Not only do these data paint a picture of weakening demand but it is noteworthy that these releases refer to the period ahead of the implementation of the April austerity measures. Insofar as the April austerity will reach almost all sectors of the economy, it is likely that indicators of confidence and demand in the UK will get worse before they improve.

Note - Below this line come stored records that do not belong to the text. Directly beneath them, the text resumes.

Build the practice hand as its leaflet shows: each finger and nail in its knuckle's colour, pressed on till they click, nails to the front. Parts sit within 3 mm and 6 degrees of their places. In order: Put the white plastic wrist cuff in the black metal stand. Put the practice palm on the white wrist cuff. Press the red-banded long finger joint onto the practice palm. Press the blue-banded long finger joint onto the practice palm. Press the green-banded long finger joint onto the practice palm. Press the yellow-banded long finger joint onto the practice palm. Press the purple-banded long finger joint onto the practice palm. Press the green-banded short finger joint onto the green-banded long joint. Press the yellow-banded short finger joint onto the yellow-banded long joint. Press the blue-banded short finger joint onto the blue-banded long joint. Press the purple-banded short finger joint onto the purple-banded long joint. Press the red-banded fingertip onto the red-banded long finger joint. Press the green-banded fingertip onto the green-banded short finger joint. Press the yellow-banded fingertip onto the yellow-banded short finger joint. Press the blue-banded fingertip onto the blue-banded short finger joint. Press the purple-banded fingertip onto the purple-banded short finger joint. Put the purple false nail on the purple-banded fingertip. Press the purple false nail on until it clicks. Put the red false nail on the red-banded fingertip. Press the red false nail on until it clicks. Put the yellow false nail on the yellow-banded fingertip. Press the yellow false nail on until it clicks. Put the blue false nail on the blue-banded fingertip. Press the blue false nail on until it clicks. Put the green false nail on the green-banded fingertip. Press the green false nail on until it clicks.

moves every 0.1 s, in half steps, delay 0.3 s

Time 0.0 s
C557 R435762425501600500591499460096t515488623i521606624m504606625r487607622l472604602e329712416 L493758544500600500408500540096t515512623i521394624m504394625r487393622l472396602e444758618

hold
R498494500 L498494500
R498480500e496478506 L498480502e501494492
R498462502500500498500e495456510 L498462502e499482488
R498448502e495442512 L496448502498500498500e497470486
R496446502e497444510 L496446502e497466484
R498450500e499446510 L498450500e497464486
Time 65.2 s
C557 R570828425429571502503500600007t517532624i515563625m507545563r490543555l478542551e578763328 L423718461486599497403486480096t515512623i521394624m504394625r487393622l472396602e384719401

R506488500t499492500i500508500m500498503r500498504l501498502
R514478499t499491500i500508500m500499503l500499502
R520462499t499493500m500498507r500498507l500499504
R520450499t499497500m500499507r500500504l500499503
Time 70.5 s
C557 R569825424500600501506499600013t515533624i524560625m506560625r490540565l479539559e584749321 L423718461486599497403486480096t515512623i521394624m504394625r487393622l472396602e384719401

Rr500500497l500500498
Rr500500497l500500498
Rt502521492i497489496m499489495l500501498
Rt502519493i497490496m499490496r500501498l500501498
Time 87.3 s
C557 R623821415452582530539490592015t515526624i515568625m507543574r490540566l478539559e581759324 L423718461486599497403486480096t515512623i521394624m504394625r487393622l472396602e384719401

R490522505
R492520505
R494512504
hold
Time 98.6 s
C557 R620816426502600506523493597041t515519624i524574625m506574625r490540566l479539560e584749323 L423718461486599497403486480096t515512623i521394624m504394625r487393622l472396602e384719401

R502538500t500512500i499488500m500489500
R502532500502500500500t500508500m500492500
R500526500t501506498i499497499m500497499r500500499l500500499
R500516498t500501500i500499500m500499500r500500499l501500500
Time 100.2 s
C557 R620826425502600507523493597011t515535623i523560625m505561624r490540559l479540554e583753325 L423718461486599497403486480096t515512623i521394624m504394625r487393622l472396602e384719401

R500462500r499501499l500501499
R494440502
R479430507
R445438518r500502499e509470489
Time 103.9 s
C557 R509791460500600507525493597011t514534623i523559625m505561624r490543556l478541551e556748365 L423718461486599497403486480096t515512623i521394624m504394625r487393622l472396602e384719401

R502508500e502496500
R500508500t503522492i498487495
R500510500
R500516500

Today's the market is expecting a modest drop in the UK March claimants count but the ILO unemployment rate is expected to remain at its post financial crisis high (8%), suggesting little support for the pound. We expect most of the MPC will prefer to wait and see the impact of the austerity on the real economy before hiking rates. We foresee no rate hike from the BoE until Nov. On this view we continue to see GBP vulnerable vs. the EUR. Resistance at EUR/GBP0.8920/40.
EUR/USD
The market has been raising further its expectations with respect to ECB rate hikes this year. Coincidentally, China's reassurances that it will continue to buy Spanish debt appears to have endorsed the prevailing nonchalance in the FX market with respect to the peripheral crisis. With the peripheral crisis still having very little influence on EUR/USD, it seems likely that yield spreads will remain the dominant influence for the time being.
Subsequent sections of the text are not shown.